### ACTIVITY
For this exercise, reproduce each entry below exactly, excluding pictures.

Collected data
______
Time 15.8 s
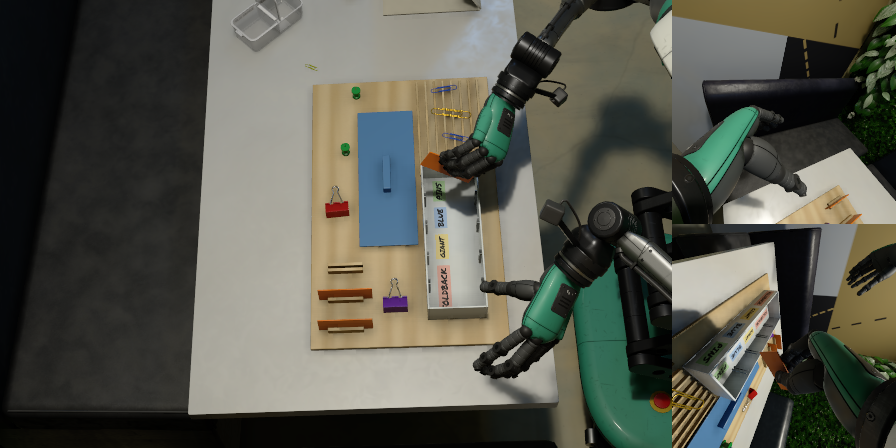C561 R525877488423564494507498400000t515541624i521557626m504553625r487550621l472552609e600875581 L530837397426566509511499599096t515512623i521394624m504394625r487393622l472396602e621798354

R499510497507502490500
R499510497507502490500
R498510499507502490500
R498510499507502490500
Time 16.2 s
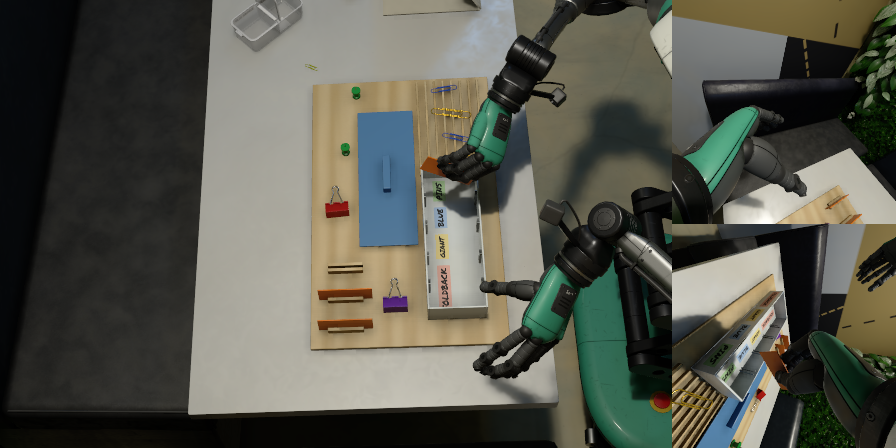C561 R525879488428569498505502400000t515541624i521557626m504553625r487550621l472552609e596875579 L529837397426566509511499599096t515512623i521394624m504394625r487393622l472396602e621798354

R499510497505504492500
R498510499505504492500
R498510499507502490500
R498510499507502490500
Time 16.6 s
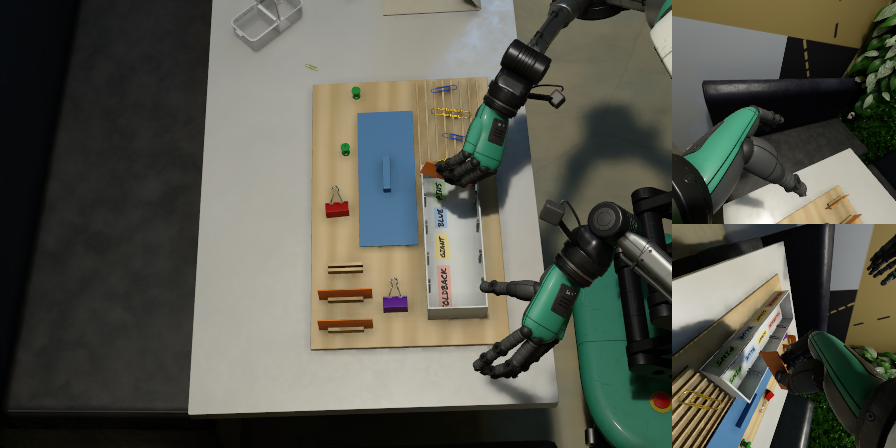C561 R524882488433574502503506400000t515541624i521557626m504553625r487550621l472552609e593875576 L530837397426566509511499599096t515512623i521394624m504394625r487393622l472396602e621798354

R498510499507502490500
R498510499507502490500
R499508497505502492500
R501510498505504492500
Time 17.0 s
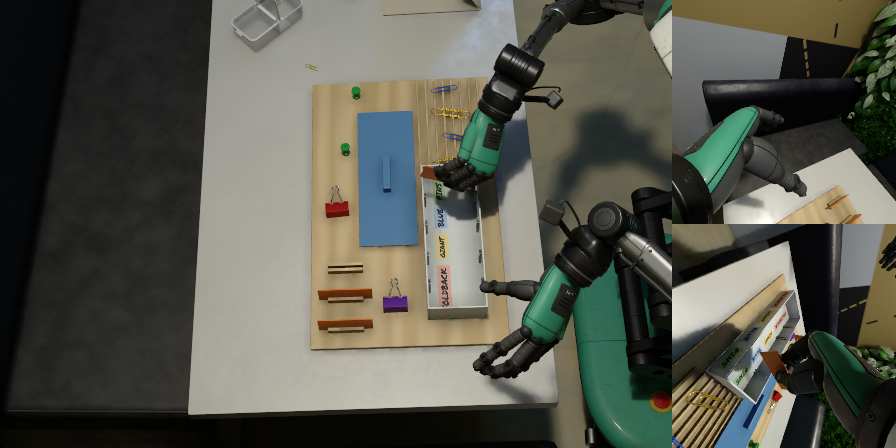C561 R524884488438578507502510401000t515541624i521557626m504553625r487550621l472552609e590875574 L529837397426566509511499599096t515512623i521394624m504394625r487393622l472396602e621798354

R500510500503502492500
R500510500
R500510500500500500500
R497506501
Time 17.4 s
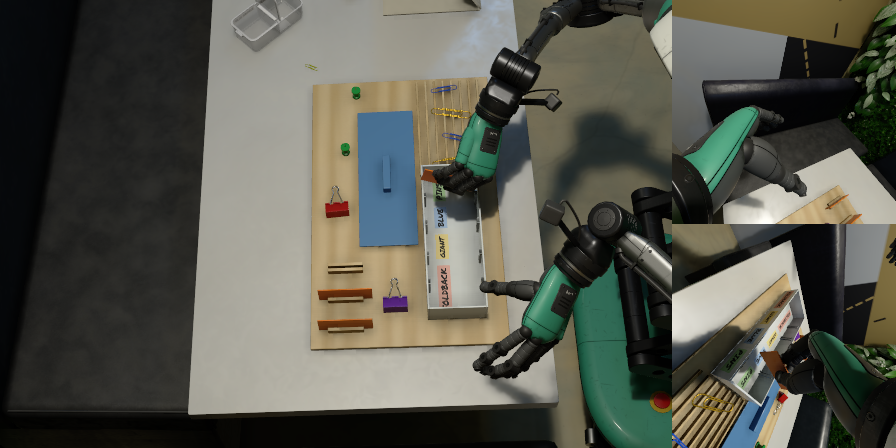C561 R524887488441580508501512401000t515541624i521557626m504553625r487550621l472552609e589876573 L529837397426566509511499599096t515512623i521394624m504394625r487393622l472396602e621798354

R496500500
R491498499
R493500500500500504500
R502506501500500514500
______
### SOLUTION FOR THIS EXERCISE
Time 15.8 s
C561 R525877488423564494507498400000t515541624i521557626m504553625r487550621l472552609e600875581 L530837397426566509511499599096t515512623i521394624m504394625r487393622l472396602e621798354

R499510497507502490500
R499510497507502490500
R498510499507502490500
R498510499507502490500
Time 16.2 s
C561 R525879488428569498505502400000t515541624i521557626m504553625r487550621l472552609e596875579 L529837397426566509511499599096t515512623i521394624m504394625r487393622l472396602e621798354

R499510497505504492500
R498510499505504492500
R498510499507502490500
R498510499507502490500
Time 16.6 s
C561 R524882488433574502503506400000t515541624i521557626m504553625r487550621l472552609e593875576 L530837397426566509511499599096t515512623i521394624m504394625r487393622l472396602e621798354

R498510499507502490500
R498510499507502490500
R499508497505502492500
R501510498505504492500
Time 17.0 s
C561 R524884488438578507502510401000t515541624i521557626m504553625r487550621l472552609e590875574 L529837397426566509511499599096t515512623i521394624m504394625r487393622l472396602e621798354

R500510500503502492500
R500510500
R500510500500500500500
R497506501
Time 17.4 s
C561 R524887488441580508501512401000t515541624i521557626m504553625r487550621l472552609e589876573 L529837397426566509511499599096t515512623i521394624m504394625r487393622l472396602e621798354

R496500500
R491498499
R493500500500500504500
R502506501500500514500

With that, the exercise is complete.